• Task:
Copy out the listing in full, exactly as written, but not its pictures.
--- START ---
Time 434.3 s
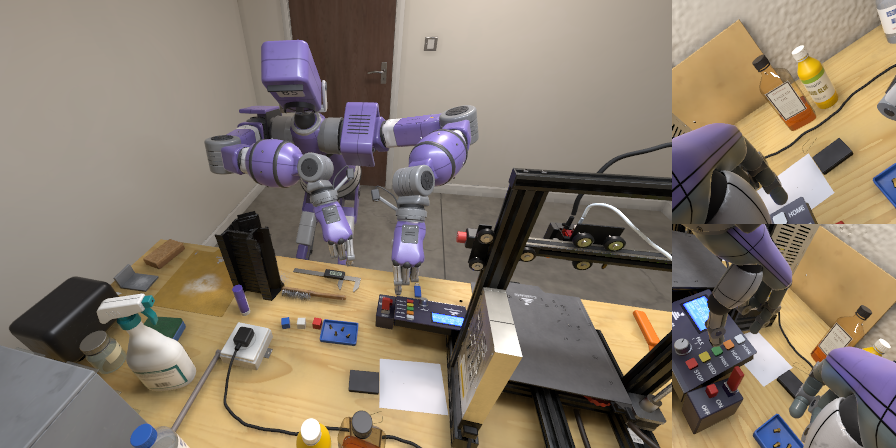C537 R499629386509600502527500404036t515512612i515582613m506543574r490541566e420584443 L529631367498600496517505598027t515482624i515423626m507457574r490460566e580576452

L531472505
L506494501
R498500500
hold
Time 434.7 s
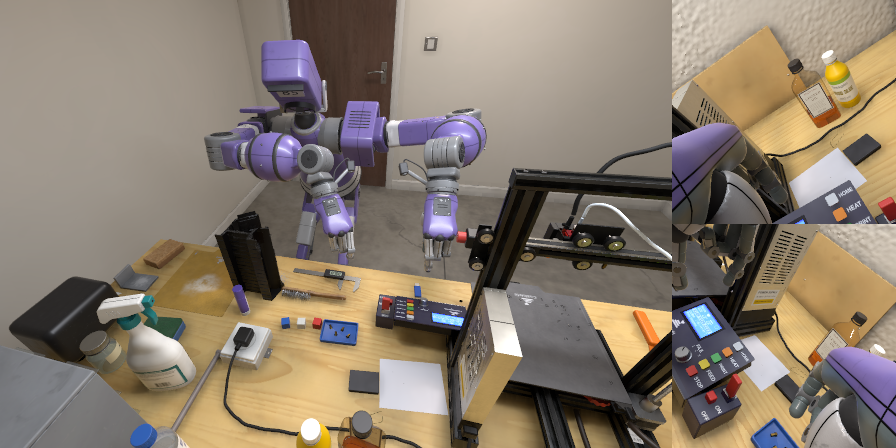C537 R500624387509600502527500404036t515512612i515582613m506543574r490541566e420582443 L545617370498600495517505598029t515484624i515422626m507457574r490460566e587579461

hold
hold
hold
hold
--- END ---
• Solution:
Time 434.3 s
C537 R499629386509600502527500404036t515512612i515582613m506543574r490541566e420584443 L529631367498600496517505598027t515482624i515423626m507457574r490460566e580576452

L531472505
L506494501
R498500500
hold
Time 434.7 s
C537 R500624387509600502527500404036t515512612i515582613m506543574r490541566e420582443 L545617370498600495517505598029t515484624i515422626m507457574r490460566e587579461

hold
hold
hold
hold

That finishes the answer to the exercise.